2. The puller roller system of claim 1, wherein the yarns are extended around and engaged at a wrap portion defined along said driven puller roll between said multiple areas of contact.

3. The puller roller system of claim 1 and further comprising a pair of spaced mounting brackets.

4. The puller roller system of claim 3 and wherein said mounting brackets each include a proximal bearing member and a distal bearing member laterally adjustable with respect to said proximal bearing member.

5. The puller roller system of claim 4 wherein said driven puller roll is mounted on said proximal bearing members and said floating puller rolls are mounted on said distal bearing member so as to be moved toward and away from said driven puller roll for adjusting the spacings between said driven and floating puller rolls with the movement of said distal bearing members with respect to said proximal bearing members.

6. A puller roller system for tensioning the yarns between yarn feed rollers and the needles of the tufting machine, comprising:

at least one rotatably mounted elongated power driven puller roll having a series of radially projecting teeth;

a series of floating puller rolls mounted in a vertically spaced relationship to one another, with said driven puller roll disposed partially between said floating puller rolls, said floating puller rolls each having a series of radially projecting teeth;

wherein said driven puller roll is disposed in an intermeshing, driving relationship with said floating puller rolls with a minimum spacing defined therebetween sufficient to enable said projecting teeth of said driven puller roll to mesh with said projecting teeth of said floating puller rolls to cause said floating puller rolls to rotate and to positively engage and tension the yarns at multiple areas of contact.

7. The puller roller system of claim 6, wherein said driven puller roll includes a central axis that is laterally offset from a central axis of each said floating puller rolls.
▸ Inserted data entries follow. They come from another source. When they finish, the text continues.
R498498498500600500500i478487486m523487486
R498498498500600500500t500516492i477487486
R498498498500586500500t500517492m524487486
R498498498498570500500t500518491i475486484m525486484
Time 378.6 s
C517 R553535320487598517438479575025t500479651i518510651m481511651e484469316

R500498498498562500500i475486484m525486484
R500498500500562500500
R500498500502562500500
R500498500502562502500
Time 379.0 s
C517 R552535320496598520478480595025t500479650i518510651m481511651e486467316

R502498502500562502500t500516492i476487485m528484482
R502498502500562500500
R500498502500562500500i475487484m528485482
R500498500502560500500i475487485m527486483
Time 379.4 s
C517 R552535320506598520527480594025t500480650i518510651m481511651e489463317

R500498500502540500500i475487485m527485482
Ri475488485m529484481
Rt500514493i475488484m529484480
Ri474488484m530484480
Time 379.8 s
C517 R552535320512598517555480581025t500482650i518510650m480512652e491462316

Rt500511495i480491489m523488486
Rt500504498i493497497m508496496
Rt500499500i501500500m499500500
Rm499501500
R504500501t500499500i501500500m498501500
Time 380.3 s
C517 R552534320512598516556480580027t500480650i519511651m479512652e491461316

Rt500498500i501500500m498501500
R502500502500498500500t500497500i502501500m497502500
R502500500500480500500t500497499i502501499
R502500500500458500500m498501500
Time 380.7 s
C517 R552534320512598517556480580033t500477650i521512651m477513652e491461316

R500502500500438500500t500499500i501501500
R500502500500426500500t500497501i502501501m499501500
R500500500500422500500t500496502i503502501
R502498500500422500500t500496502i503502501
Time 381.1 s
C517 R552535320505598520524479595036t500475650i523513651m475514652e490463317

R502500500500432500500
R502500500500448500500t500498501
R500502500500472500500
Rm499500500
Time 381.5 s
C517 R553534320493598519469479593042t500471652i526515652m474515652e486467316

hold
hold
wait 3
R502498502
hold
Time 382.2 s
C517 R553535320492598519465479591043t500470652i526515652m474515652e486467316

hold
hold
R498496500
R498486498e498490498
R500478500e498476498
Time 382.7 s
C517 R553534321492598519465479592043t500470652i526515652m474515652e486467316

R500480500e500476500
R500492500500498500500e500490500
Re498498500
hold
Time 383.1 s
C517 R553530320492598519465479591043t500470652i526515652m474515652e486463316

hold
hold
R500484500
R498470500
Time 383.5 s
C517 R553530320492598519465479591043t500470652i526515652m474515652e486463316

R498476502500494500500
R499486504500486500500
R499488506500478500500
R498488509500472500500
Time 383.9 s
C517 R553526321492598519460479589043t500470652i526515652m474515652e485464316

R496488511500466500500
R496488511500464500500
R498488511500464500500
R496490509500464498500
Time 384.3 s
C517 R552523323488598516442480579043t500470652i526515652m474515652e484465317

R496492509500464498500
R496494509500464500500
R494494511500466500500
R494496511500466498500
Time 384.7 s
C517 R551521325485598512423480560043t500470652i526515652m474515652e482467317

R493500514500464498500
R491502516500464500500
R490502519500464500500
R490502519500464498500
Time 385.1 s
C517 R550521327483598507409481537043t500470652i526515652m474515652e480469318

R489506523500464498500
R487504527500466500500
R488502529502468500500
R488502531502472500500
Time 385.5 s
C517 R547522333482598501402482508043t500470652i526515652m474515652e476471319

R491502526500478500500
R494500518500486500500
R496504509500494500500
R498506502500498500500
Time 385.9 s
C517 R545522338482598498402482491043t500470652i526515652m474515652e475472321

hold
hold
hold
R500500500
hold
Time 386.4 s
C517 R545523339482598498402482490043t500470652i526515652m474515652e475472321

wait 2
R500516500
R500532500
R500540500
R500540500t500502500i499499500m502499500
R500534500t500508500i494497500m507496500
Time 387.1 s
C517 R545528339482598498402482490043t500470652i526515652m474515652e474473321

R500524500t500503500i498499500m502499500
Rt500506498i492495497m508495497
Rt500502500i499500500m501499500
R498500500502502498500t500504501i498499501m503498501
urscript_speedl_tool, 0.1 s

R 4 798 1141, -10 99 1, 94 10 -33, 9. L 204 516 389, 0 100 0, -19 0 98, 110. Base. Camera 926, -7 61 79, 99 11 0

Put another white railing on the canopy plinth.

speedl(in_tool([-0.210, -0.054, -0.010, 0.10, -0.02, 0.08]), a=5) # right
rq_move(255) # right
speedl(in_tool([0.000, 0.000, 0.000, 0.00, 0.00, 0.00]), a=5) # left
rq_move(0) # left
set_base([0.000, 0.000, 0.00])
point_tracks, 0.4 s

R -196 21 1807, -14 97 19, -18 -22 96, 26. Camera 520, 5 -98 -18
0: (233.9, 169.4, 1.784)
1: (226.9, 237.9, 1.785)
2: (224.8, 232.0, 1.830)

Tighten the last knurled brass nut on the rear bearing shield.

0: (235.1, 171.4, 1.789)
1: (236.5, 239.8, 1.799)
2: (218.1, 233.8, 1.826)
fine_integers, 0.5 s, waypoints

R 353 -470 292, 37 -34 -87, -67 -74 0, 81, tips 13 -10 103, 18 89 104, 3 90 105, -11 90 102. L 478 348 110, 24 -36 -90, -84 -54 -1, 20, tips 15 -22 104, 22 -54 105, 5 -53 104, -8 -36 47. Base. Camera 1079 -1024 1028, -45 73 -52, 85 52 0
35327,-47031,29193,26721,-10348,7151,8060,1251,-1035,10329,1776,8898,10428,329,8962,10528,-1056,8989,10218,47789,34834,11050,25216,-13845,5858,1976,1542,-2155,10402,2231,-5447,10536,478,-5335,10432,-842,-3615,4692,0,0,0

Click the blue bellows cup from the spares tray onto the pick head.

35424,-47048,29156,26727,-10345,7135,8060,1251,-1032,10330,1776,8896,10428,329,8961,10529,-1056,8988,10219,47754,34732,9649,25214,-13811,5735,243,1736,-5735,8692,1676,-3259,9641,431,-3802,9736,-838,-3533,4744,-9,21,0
8. In a tufting machine of the type having a machine frame, and at least one reciprocable needle bar having a series of spaced needles mounted therealong, each carrying a yarn for forming tufts of yarns in a backing material passing therebeneath, the improvement therein comprising:

a puller roll assembly mounted to the machine frame for tensioning the yarns being fed to the needles, said puller roll assembly comprising:

a driven puller roll having a series of radially projecting teeth; and

a pair of floating puller rolls mounted at spaced positions, each laterally offset from said driven puller roll and with each of said floating puller rolls having a series of radially projecting teeth adapted to engage and mesh with said teeth of said driven puller roll to cause rotation of said floating puller rolls;

wherein a yarn engagement path is defined between said driven and floating puller rolls along which the yarns are engaged at multiple points of contact, and wherein said floating puller rolls are positioned at a minimum spacing from said driven puller roll sufficient to enable positive engagement and tensioning of the yarns at said multiple points of contact without requiring tight pinching contact of the yarns between said teeth of said puller rolls.

9. The tufting machine of claim 8, wherein said floating puller rolls are mounted in a vertically spaced relationship to one another and said driven puller roll is disposed partially between said floating puller rolls.

10. The tufting machine of claim 9, wherein said yarn is extended around and engaged by said teeth of said driven puller roll along a wrap portion of said driven puller roll.

11. The tufting machine of claim 8 and wherein said puller roll assembly further comprises a pair of spaced mounting brackets.

12. The tufting machine of claim 11 and wherein said mounting brackets each include a proximal bearing member and a distal bearing member laterally adjustable with respect to said proximal bearing member.

13. The tufting machine of claim 12 and wherein said driven puller roll is mounted on said proximal bearing members and said floating puller rolls are mounted on said distal bearing member so as to be moved toward and away from said driven puller roll for adjusting the spacing between said driven and floating puller rolls with the movement of said distal bearing members with respect to said proximal bearing members.